Matter of Ramaglia v New York State Dept. of Transp.
2004 NY Slip Op 01647 [5 AD3d 909]
March 11, 2004
Appellate Division, Third Department
Published by New York State Law Reporting Bureau pursuant to Judiciary Law § 431.
As corrected through Wednesday, May 26, 2004


In the Matter of Joseph Ramaglia et al., Appellants,
v
New York State Department of Transportation et al., Respondents.

Kane, J. Appeals (1) from a judgment of the Supreme Court (Spargo, J.), entered February 26, 2003 in Albany County, which dismissed petitioners' application, in a proceeding pursuant to CPLR article 78, to review a determination of respondent Department of Transportation denying petitioners' Freedom of Information Law request, and (2) from an order of said court, entered August 13, 2003, which denied petitioners' motion for reconsideration.

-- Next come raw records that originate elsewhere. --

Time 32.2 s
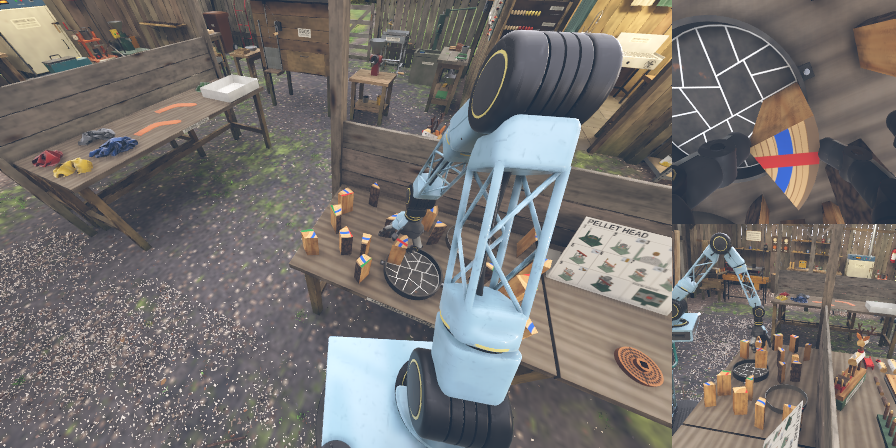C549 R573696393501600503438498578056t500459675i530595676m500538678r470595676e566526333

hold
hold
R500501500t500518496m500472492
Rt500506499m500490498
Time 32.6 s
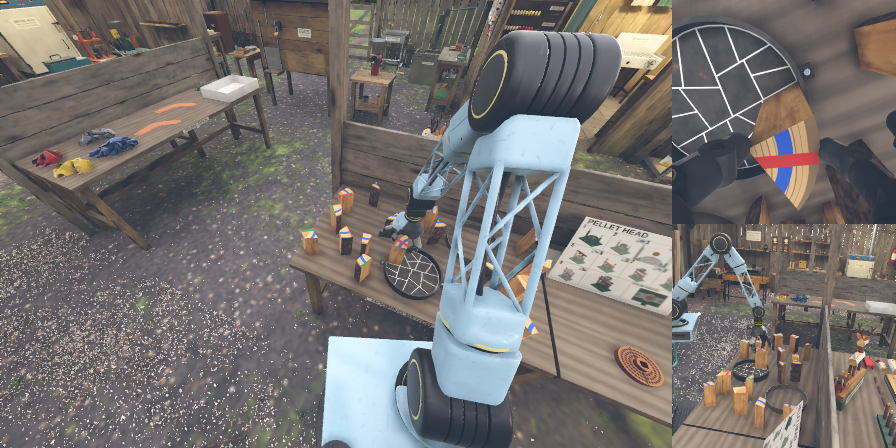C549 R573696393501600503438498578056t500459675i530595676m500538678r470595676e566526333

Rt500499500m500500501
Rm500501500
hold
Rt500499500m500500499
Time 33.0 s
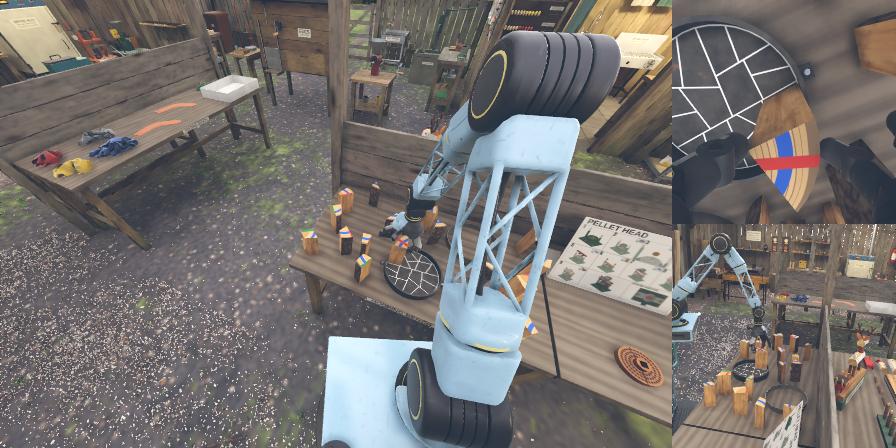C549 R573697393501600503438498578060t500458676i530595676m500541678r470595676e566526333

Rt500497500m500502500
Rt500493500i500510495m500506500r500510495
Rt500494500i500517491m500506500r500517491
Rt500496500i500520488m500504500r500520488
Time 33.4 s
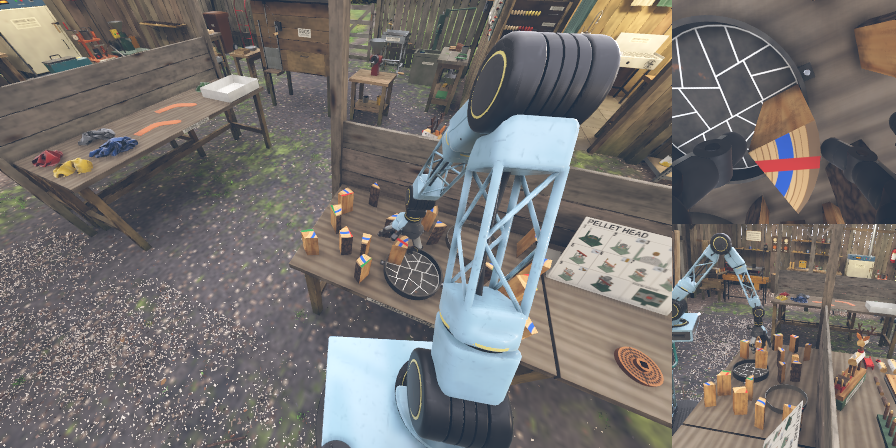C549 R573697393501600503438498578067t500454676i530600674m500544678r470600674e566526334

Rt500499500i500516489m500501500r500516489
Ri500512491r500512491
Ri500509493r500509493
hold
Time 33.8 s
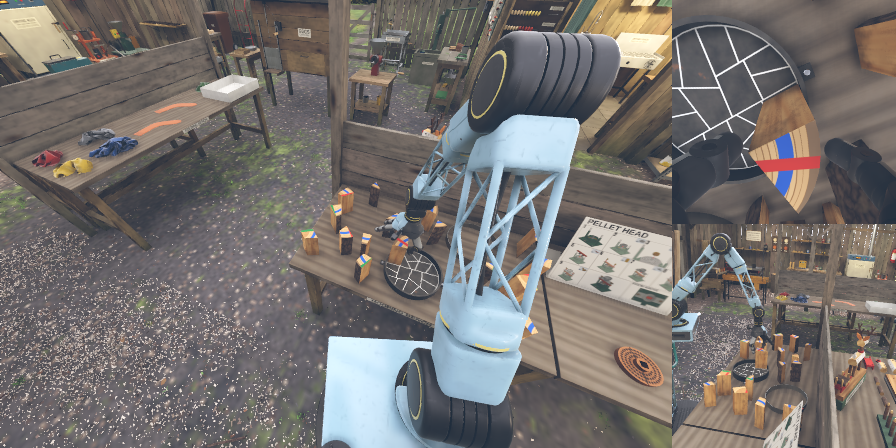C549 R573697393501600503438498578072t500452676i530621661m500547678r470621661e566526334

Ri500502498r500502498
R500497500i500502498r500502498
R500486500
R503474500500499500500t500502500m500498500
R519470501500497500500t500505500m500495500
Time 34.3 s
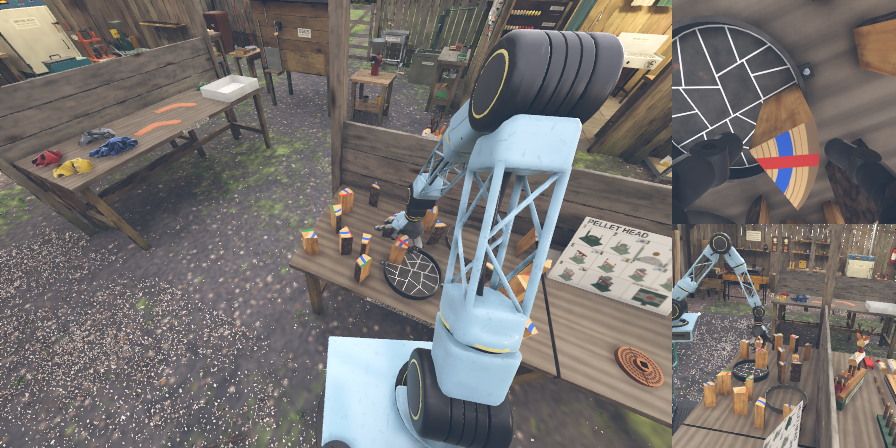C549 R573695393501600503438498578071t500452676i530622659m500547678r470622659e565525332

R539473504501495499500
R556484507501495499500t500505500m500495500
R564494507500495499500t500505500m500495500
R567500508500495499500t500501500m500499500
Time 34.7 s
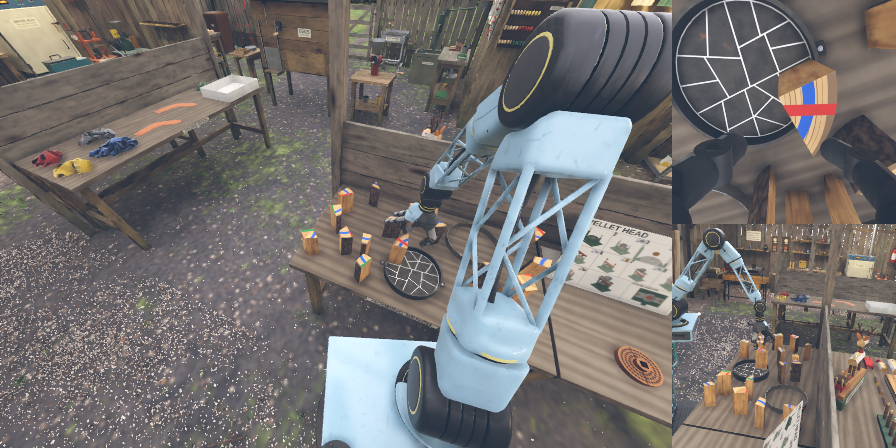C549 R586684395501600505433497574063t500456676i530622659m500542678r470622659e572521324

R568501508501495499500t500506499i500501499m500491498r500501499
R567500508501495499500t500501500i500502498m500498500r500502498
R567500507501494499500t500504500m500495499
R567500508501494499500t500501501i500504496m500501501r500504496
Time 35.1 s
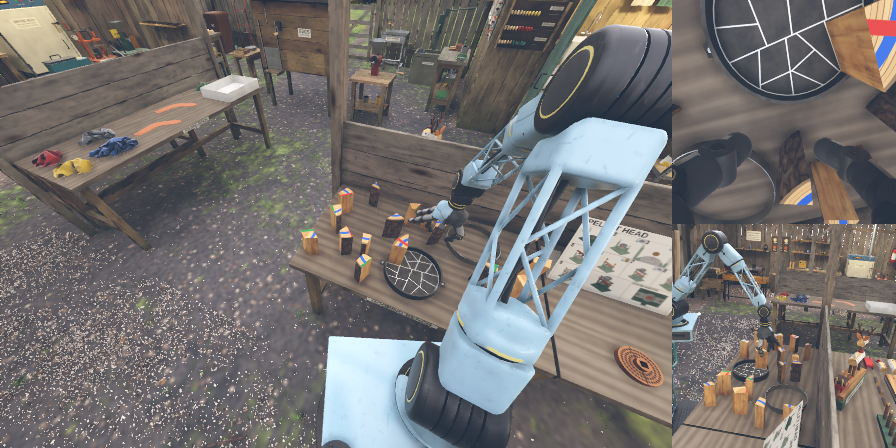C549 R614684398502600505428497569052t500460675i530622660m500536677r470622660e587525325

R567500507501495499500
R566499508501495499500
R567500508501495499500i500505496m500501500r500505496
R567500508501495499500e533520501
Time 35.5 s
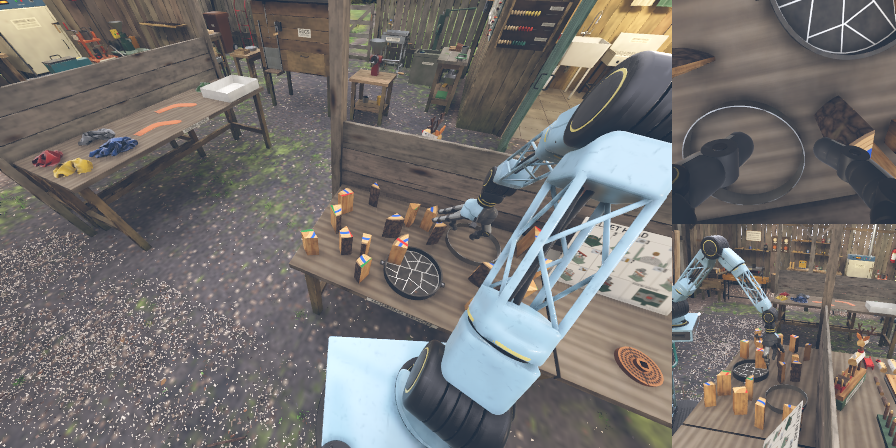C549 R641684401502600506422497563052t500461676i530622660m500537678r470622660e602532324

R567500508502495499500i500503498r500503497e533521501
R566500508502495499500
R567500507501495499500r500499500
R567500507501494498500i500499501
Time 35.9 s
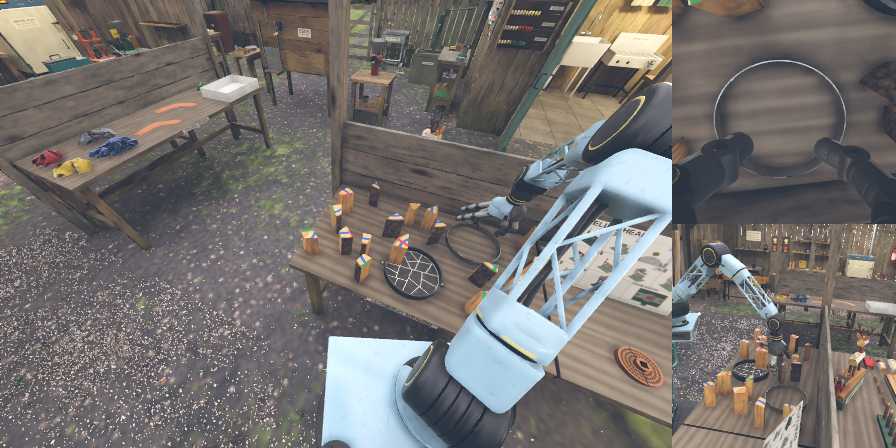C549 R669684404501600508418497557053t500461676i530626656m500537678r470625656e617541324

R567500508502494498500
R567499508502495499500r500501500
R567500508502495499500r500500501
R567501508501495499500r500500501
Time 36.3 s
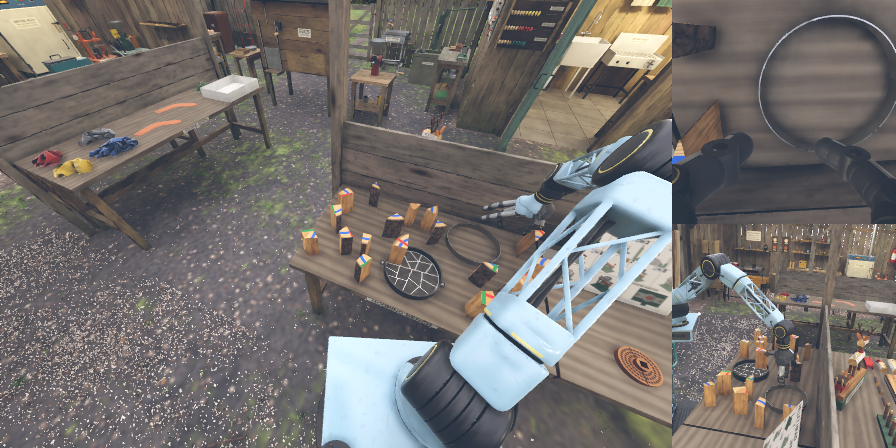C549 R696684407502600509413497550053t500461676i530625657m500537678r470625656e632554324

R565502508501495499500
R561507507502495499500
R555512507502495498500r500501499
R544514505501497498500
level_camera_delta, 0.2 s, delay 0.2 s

Respondent Department of Transportation (hereinafter DOT) entered into a contract to replace overpasses on the Long Island Expressway. As required by the DOT contract, the contractor obtained structural steel that was shop painted, meaning that it was painted in the shop rather than on the construction site. The structural steel producer painted the steel at its Pennsylvania factory. It may not have paid its employees the prevailing wage. Petitioner Joseph Ramaglia, a business representative for the union petitioners, made a request under the Freedom of Information Law (see Public Officers Law art 6) (hereinafter FOIL) for copies of the steel company's payroll records in order to determine whether that company was violating the prevailing wage laws which protect workers on public works projects (see Labor Law § 220 [3]; NY Const, art I, § 17). DOT officials, all respondents here, responded that DOT did not possess, nor was it required to collect, payroll records for the steel company.

Petitioners commenced this CPLR article 78 proceeding seeking to compel respondents to obtain and produce these payroll records. Supreme Court found that DOT had no obligation to obtain payroll records from the steel company because it was only a materials supplier, so DOT could not be compelled to procure or produce those records. Petitioners now appeal.[FN*]

While it is uncontested that the overpass replacement contract was a public works contract subject to the prevailing wage law (see Labor Law § 220 [3]), that law "does not include contracts for the sale of goods used in public works projects" (Matter of Bridgestone/Firestone, Inc. v Hartnett, 175 AD2d 495, 497 [1991]; see Bohnen v Metz, 126 App Div 807, 809-810 [1908], affd 193 NY 676 [1908]). This is true even where a manufacturer creates a custom product or performs finishing work on the materials before delivery (see Ewen v Thompson-Starrett Co., 208 NY 245, 251 [1913]; Bohnen v Metz, supra at 809-810). One factor to consider in determining where supply of materials ends and construction of public works begins is whether the work on the materials entering into the construction project was customarily and usually done at the construction site or is a normal part of the manufacturing process (see Garofano Constr. Co. v City of New York, 180 Misc 539, 540 [1943], affd 266 App Div 960 [1943]). This factor may change over time due to technological advances in manufacturing. Here, while it may previously have been customary to paint new steel on site, the record indicates that it is now customary to use shop-painted new steel to create a better finished product, to avoid traffic disruption, and for environmental reasons. Because the steel company acted solely as a materials supplier, supplying shop-painted structural steel, its workers were not subject to the prevailing wage laws. As DOT was under no obligation to collect payroll records from the steel company (see Labor Law § 220 [3-a] [a]), it had no obligation to obtain those records in order to supply them in response to Ramaglia's FOIL request (see Public Officers Law § 89 [3]).

Cardona, P.J., Mercure, Peters and Mugglin, JJ., concur. Ordered that the judgment and order are affirmed, without costs.

Footnotes


Footnote *: Petitioners appeal the judgment dismissing their petition as well as an order denying their motion for reconsideration. The latter appeal is deemed abandoned by their failure to address it in their brief (see Smith v Sheppard, 301 AD2d 913, 914 n 1 [2003]).